Koronavirüs münasebetiyle...
13/04/2020 Pazartesi Köşe yazarı R.A
İlim ve tıp adamlarının ifâde ettiklerine göre, salgının yayılmasını
önlemek için, sosyal ortam etkileşimini mümkün olduğunca azaltmak önem arz
etmektedir.
Büyük bir memnuniyetle ifâde edelim ki, güzel ülkemizin bütün kamu kurum ve
kuruluşları, bütün dünyâyı kasıp kavuran, perîşân eden “Yeni Tip Coronavirüs
[Covit-19]”a karşı, dünyâya örnek teşkîl edecek bir şekilde mücâdele
etmektedirler.
Devlet ve Hükûmet yetkilileri, başta Sağlık Bakanlığı, Millî Eğitim
Bakanlığı, Üniversiteler, Millî Savunma Bakanlığı, Kültür ve Turizm Bakanlığı,
Dışişleri Bakanlığı, İçişleri Bakanlığı, Âile ve Sosyal Yardım Bakanlığı…
Belediyeler ve diğer bazı Sivil Toplum Kuruluşları olmak üzere çeşitli
müesseselerimizin aldıkları tedbirler takdîre şâyândır.

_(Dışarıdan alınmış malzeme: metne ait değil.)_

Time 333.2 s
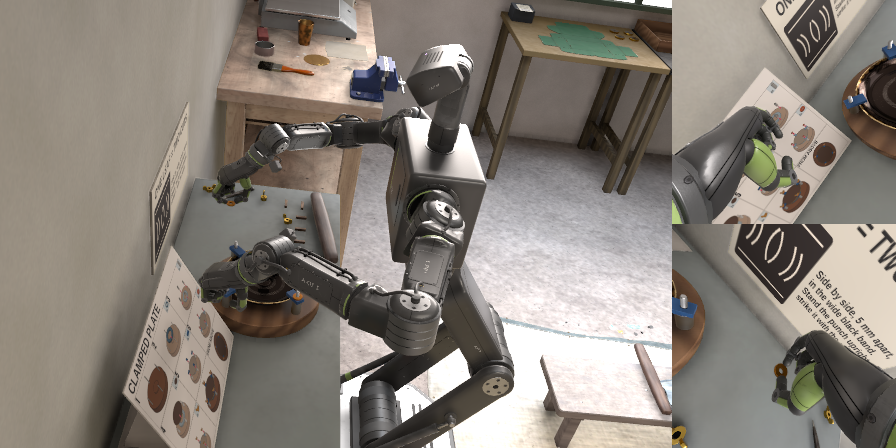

Hele Sağlık Bakanlığımızın ve İlmî Heyet'in (Bilim Kurulu’nun), daha virüs
ortaya çıkar çıkmaz, zamanında aldığı ciddî tedbîrlerle, bu virüs güzel
ülkemizde asgarî seviyede tutulmuş, vak’a sayısı ve ölüm adedi, bütün dünyâya
kıyâsla, son derece cüzi bir seviyede kalmıştır; inşallah daha fazla
artmaz.
Şüphe yok ki, azîz vatandaşlarımızın bu husûstaki dikkatleri,
hassâsiyetleri, tedbîrli davranmaları ve farkındalığın artması daha etkin bir
mücâdele sağlayacaktır.
İlim ve tıp adamlarının ifâde ettiklerine göre, salgının yayılmasını
önlemek için, sosyal ortam etkileşimini mümkün olduğunca azaltmak önem arz
etmektedir.
Marmara Üniversitesi Fen-Edebiyat Fakültesi Öğretim Üyelerinden Prof. Dr.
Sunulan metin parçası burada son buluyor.